My girl, my fiancé, she shows no sympathy at all.
She's like, get off your butt, you're not sick, go to work, whatever.
You know what I mean?
Stuff like that, but she jokes around.
But yeah, my fiancé, she's like that too.
She's very motivated, hardcore, so to speak.
So I appreciate Rachel being like that.
It helps you big time.
It helped me with my stuff, issues I had and all that.
So, you want to plug your business?
Go for it, man.
K's Customs.
We specialize in everything A to Z for children's ride-ons.
How do you spell that?
K. The letter K. Apostrophe S. K for the customs instead of a C. At ride-ons.
I know I probably butchered that.
That's alright.
K's Customs dot com.
K-U-S-K-S-K-U-S-T-O-M-S dot com.
All right, I'll put your website in the links here.
Sure, thank you.
So, anybody out there, please support.
You sell go-karts and everything?
Mostly just battery-operated ride-ons, because that's just kind of what we grew our niche with.
We do have some gas occasionally, but very, very, very rarely sell them.
It's usually battery-operated ride-ons, 12 to 24 volt, kids toys, Jeeps, trucks.
Service Repair, Recycle, Consign.
We do events.
We build custom ride-ons.
We did a special project about a year and a half ago.
We built a replica Bumblebee and we donated it to a family of the fallen officer of Massachusetts, Michael Chesna.
You know, it was a pretty big experience.
Oh nice, that's awesome.
It was on the back of a replica Optimus Prime.
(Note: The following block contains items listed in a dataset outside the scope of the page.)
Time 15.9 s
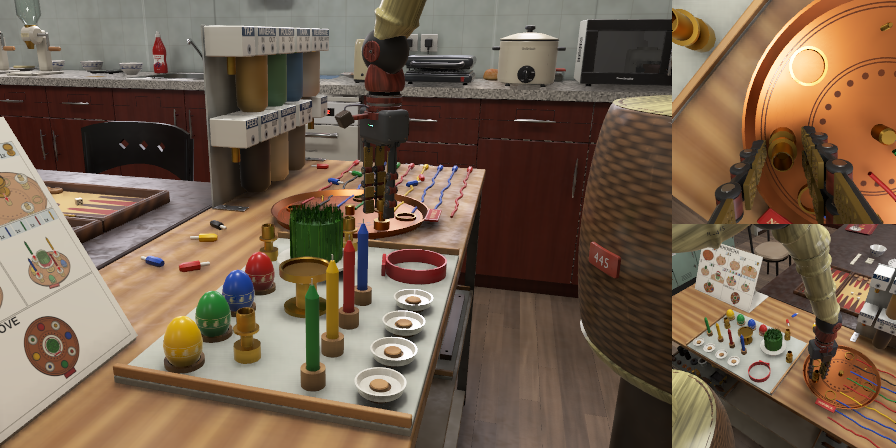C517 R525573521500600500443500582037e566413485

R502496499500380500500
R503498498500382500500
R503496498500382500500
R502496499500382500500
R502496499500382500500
Your little kid in car, Cranston.
No, they're in Weymouth.
No, I mean New York.
Oh, we're in Warwick.
Warwick, I'm sorry, yeah.
So you're located in Warwick, Rhode Island.
So guys, get out there, support his business, help support his family and everything else.
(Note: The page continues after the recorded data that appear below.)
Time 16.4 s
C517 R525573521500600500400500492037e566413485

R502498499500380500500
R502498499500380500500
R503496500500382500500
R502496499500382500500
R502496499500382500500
So is there anything you want to close up with?
No, I just want to say thank you for taking the time.
We appreciate you helping us get that message out there.
It's a little overwhelming.
I'm kind of getting a little...
Stuck a little here and there, but I really do thank you.
You're probably going to be the turning point in all this.
So thank you again.
I hope so because that's what we're about here and folks this is Josh Melo and thank you for coming on Josh.
Thank you.
So I just hope that people make this go viral because this is what needs to be done.
You need to expose us on the front, tell it all and just go with it because we helped with our videos exposing things with the veterans going through them being poisoned in Fort McClellan, Alabama.
I'm just like really distraught about this whole thing because people don't understand how serious this is.
This affects families.
It destroys families.
It destroys people.
It destroys souls.
Who's the biggest one that's affected?
The state don't care.
The biggest one who's affected is the child.
Because they want the child to grow up, don't mind psychotropic drugs, to cope with the stress and everything else.
And all of a sudden, the child grows up to be an adult dependent on the state.
It just destroys people completely.
So we need to stand up against the family courts and this whole state corruption.
Anything to do with children.
This state is one of the worst states in the country.
I interviewed a senator from New Hampshire.
She came out, she used to work for the system too, the family court.
She came out to say they're out number one to destroy the family.
That's the goal of them.
It was Senator Tremblay, I believe it was.
But whatever the case, folks, we need to do something about this and something fast.
So this is Dan Badondi for The Dan Badondi Show right here on TruthRadioShow.com.